Cash for Women's Empowerment? A Mixed-Method Evaluation of the Government of Zambia's Child Grant Programme
The empowerment of women is an often-cited objective and benefit of social cash transfer programs in developing countries. Despite the promise and potential of cash transfers to empower women, the evidence supporting this outcome is mixed. In addition, there is little evidence from program that have gone to scale in sub-Saharan Africa.
This paper reports findings from a mixed-methods evaluation of the Government of Zambia’s Child Grant Programme, a poverty-targeted, unconditional transfer given to mothers or primary caregivers of young children aged 0 to 5. Results show potential for national, poverty-targeted, unconditional, government-run programmes in Africa, to improve the well-being of female beneficiaries.

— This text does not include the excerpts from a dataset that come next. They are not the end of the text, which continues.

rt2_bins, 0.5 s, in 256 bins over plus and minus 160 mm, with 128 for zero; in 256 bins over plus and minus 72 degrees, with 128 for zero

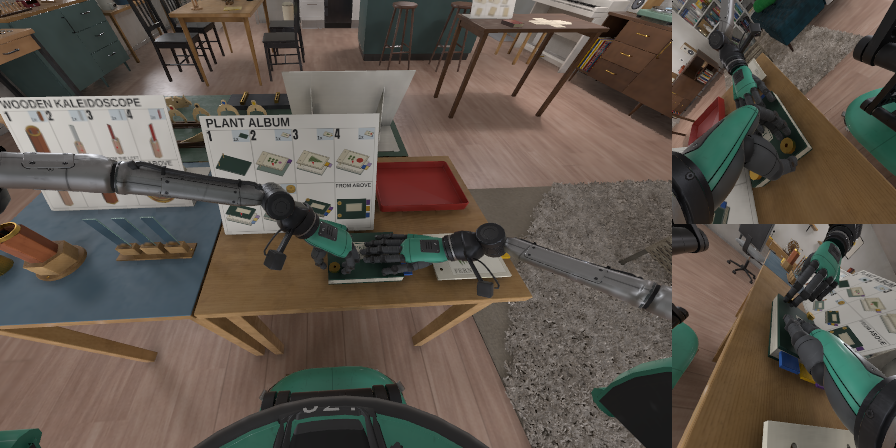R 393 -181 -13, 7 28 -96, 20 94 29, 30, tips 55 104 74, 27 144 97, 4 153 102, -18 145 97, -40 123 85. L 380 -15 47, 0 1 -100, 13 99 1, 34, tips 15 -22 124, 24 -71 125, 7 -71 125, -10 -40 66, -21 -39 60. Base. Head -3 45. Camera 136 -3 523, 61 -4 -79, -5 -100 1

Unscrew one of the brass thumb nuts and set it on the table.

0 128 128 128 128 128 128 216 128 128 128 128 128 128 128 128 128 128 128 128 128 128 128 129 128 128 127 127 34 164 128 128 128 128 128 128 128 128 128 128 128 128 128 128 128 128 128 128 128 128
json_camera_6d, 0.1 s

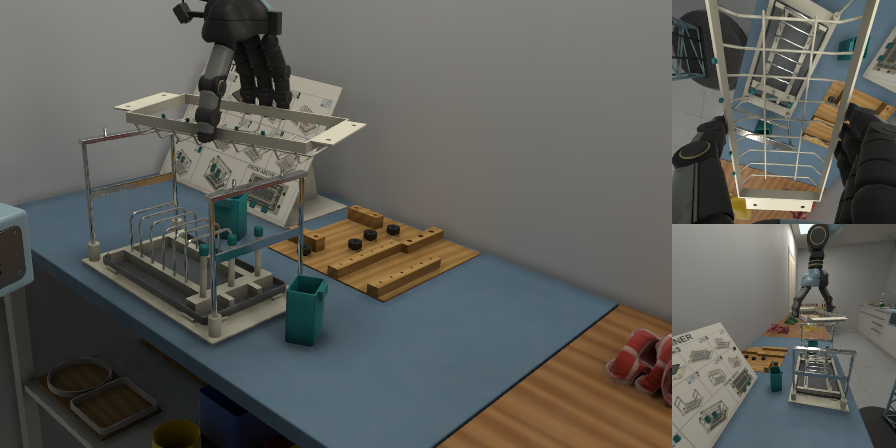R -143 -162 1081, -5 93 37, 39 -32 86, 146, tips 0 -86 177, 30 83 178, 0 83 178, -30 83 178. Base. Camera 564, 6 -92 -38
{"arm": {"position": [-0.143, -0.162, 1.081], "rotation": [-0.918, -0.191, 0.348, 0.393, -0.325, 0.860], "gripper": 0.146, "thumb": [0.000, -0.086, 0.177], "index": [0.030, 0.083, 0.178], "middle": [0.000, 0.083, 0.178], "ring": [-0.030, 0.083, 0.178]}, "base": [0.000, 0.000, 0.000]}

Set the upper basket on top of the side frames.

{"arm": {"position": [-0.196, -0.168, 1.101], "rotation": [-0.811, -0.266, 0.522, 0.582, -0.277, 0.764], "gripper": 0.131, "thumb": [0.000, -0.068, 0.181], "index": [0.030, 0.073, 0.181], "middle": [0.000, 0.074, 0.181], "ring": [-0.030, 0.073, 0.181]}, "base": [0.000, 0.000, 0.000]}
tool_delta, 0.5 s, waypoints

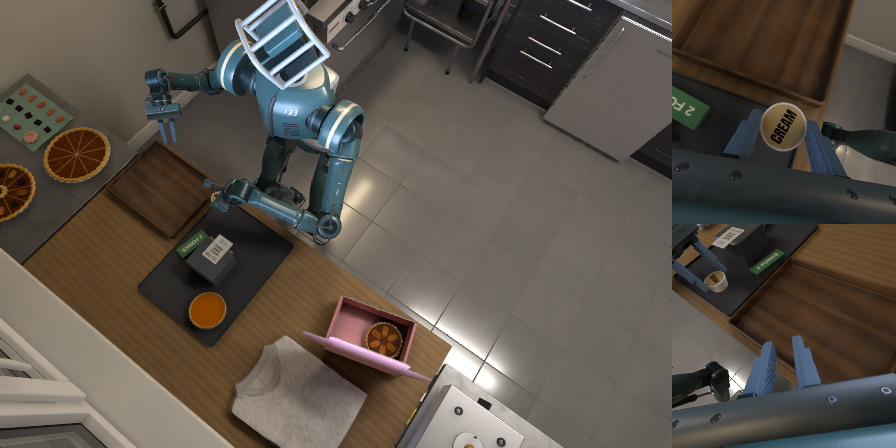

The program included a quantitative component (a four-year longitudinal clustered randomized control trial in three rural districts) and a qualitative component (a one-time data collection involving in-depth interviews with women and their partners). Qualitatively, we found that changes in intrahousehold relationships were limited by entrenched gender norms, which indicate men as heads of household and primary decision-makers. However, women’s narratives showed the transfer did increase overall household well-being because they felt increased financial empowerment and were able to retain control over transfers for household investment and savings for emergencies. The paper highlights methodological challenges in using intrahousehold decision-making as the primary indicator to measure empowerment.